Hyman Brand Hebrew Academy Hebrew Academy strives to educate its students about Israel. In addition to the traditional classroom-based Israel education programs, the freshmen and sophomores at HBHA are taking a different approach this year. They plan to initiate a pen pal program with Israeli students their age.
Director of Jewish Life at HBHA, Zohar Flacks, contacted a school in Wichita that used to run a program through an organization called GALILA, which connects Israel to Kansas. GALILA put Flacks into contact with Pnina Kahana, who runs the Israeli aspect of this project, through a school called Amirim. Amirim school is a community centered Junior and High school. According to Kahana, there are 400 students at Amirim which is located in Kfar Vradim in the Western Galilee in the north of Israel. Like Hyman Brand Hebrew Academy, the students at Amirim are enrolled in general studies classes. However, they do not take Jewish studies courses and their core language is Hebrew.
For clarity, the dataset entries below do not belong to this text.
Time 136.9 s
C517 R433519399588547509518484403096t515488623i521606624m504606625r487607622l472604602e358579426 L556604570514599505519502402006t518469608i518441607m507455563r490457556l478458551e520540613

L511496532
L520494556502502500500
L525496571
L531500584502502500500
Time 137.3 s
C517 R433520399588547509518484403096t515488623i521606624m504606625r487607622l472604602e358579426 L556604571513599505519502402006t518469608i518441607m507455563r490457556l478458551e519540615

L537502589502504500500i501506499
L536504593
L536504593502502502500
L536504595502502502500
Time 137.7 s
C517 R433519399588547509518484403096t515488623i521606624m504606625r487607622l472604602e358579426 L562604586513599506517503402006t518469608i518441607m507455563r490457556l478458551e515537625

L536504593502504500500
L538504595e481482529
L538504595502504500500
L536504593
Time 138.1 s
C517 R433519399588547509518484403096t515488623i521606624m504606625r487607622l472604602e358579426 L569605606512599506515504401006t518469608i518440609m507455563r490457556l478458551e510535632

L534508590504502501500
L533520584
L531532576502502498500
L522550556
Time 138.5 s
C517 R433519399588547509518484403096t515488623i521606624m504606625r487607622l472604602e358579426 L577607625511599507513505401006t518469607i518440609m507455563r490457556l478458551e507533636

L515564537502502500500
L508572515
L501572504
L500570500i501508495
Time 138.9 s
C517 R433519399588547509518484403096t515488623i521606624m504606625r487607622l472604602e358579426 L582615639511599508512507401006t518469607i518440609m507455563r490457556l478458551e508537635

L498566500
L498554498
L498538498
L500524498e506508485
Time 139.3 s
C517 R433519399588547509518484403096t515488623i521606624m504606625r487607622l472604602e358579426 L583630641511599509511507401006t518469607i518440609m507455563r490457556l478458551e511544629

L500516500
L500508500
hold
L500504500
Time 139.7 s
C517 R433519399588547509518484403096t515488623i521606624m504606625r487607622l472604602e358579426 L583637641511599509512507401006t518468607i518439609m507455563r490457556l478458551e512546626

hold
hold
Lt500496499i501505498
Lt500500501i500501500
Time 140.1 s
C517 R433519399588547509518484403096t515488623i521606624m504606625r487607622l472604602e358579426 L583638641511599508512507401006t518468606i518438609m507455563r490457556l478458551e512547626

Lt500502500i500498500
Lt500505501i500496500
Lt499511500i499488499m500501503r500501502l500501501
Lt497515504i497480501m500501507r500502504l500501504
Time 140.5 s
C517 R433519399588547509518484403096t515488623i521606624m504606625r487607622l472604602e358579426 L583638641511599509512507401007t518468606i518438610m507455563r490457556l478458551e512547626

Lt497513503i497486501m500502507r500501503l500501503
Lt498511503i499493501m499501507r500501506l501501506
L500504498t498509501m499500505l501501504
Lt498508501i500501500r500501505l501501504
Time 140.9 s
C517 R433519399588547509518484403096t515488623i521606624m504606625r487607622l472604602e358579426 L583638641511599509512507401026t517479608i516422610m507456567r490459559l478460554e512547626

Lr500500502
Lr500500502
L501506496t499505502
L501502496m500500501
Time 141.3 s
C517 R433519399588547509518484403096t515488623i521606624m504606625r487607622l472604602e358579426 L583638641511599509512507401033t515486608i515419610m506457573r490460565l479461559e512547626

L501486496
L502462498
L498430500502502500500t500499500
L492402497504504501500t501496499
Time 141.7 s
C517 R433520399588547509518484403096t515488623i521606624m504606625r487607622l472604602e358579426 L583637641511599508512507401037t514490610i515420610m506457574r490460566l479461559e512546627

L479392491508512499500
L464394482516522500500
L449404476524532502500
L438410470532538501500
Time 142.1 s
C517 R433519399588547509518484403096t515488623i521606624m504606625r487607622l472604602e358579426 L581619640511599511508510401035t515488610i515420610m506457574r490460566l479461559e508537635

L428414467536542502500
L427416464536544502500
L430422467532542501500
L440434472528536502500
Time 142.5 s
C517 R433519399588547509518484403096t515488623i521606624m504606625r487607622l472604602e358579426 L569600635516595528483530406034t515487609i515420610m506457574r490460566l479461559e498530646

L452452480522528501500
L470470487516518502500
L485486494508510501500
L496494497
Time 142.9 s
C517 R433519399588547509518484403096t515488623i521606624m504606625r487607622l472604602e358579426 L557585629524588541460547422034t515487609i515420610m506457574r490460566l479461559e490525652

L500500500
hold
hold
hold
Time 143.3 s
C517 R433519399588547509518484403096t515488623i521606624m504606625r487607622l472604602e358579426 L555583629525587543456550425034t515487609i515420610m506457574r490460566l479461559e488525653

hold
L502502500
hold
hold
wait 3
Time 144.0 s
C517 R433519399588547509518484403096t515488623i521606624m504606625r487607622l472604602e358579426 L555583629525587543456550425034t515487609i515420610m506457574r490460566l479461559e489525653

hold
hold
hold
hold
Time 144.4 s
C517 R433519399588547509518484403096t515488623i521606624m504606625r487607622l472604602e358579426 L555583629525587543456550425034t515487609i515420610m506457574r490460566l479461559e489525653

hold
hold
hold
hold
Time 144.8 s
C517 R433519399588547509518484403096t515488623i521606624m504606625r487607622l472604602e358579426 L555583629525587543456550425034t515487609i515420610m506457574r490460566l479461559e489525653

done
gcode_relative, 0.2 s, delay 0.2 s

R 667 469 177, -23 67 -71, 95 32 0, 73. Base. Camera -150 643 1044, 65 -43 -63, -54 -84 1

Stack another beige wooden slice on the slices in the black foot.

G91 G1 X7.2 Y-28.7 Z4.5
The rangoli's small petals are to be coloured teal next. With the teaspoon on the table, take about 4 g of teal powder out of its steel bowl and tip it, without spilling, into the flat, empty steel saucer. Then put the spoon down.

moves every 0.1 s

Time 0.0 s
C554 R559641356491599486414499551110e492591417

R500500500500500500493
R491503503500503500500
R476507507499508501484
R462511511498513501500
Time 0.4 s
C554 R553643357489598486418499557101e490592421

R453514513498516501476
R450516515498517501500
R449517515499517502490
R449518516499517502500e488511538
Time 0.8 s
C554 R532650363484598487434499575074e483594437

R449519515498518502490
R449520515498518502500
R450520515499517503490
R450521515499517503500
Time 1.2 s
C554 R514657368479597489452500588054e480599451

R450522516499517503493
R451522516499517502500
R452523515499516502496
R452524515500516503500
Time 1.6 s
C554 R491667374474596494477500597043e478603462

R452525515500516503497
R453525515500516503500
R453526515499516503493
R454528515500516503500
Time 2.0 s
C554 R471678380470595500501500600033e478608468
In this pen-pal program, the freshman and sophomore classes at HBHA will be completing projects with a group of tenth graders from Kahana’s English class. The program so far has included Skype sessions, video-clips of student introductions, and discussions about various topics including conflicts regarding identity, minorities, and ethics. So far, the students have completed two assignments for this project. They chatted via Skype with the Israeli students and focused on discussing Jewish identity.
After prayers Dec.9, 2014, HBHA freshmen and sophomores rushed to experience their first meeting with the Israeli students. While the day was only beginning in Kansas City, it was already late afternoon in Israel. Sophomore grader Lauren Hassan told Rampage that ”having the opportunity to communicate with Israeli students was a very enlightening experience,” she continued, “even though we go to a Jewish day school, we rarely get the chance to interact with the people in Israel.”
Regarding the focus on discovering their identity, each student was expected to have a different experience. Every student from either school drafted a paragraph about their identity influenced by a famous quote. Teachers provided lists of several quotes and information about their authors. After choosing their quote, students related the quote to their own lives and identities. One of the quotes provided was written by British playwright Oscar Wilde: “Most people are other people. Their thoughts are someone else’s opinions, their lives a mimicry, their passions a quotation.”
Each student will have access to a private Facebook called Documail, specifically for this project. They will be able to post on each others’ walls, comment on the posts, and interact like most pen-pals do, only they will be doing so through social media.
When asked why she decided to introduce this program, Flacks remarked that she wished “to give these kids a connection when they go to Israel.” Flacks wants the students to create friendships in an informal way. Along with that, she hopes that this year’s sophomores will meet the students from Israel when they travel on the Poland-Prague-Israel trip next year.